Our next guest on the Fintech One-on-One podcast is Wendy Cai-Lee, the CEO and Co-Founder of Piermont Bank. The bank only began operations in 2019 but it is a fully chartered bank that has been built from the ground up to take advantage of the BaaS opportunity.

In this podcast you will learn:

  • The founding story of Piermont Bank.
  • Why they decided to get a banking license right off the bat.
  • What the process was like working with the State of New York.
  • Why lending is the key to successful banking-as-a-service.
  • Details of their suite of products.
  • How banking-as-a-service is different from embedded finance.
  • The scale they have reached in 26 months.
  • How they work with fintechs and other banks.
  • The typical loan products and loan sizes they offer.
  • How Wendy views the BaaS landscape.
  • Their approach to user experience and product design.
  • Why fintech is coming on strong in New York today.
  • Their hybrid approach to the workplace.
  • Wendy’s thoughts on offering crypto services.
  • Her vision for Piermont Bank and for BaaS.

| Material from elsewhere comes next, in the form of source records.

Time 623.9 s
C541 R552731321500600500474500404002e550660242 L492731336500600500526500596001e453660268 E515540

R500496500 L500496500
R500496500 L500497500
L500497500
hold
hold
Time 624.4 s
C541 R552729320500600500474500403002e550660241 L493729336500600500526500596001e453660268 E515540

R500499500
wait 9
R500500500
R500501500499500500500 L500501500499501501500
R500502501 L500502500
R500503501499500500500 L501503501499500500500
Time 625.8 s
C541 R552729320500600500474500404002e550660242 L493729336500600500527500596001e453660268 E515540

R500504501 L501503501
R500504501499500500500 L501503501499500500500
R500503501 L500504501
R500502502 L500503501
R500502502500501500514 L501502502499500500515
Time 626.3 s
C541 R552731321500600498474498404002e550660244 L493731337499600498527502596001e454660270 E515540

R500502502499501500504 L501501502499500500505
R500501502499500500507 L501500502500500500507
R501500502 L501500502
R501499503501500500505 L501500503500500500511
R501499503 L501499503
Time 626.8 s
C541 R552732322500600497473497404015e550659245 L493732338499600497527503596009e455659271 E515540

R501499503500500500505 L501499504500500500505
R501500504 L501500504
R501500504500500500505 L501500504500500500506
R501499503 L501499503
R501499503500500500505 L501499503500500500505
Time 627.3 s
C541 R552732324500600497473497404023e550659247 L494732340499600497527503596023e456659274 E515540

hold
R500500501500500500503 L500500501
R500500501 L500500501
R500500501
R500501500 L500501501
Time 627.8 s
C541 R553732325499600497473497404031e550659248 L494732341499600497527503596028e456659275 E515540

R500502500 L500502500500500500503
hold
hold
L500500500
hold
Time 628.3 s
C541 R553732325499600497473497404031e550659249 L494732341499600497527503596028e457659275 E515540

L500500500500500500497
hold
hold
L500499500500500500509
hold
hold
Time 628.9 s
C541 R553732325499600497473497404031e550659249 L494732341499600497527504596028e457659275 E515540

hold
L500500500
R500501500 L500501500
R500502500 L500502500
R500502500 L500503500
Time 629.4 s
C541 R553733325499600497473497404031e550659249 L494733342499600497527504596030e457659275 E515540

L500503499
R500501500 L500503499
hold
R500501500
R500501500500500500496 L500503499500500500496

You can subscribe to the Fintech One on One Podcast via Apple Podcasts or Spotify. To listen to this podcast episode there is an audio player directly above or you can download the MP3 file here.

Download a PDF of the Transcription or Read it Below

Welcome to the Fintech One-on-One Podcast, Episode No. 347. This is your host, Peter Renton, Chairman and Co-Founder of LendIt Fintech.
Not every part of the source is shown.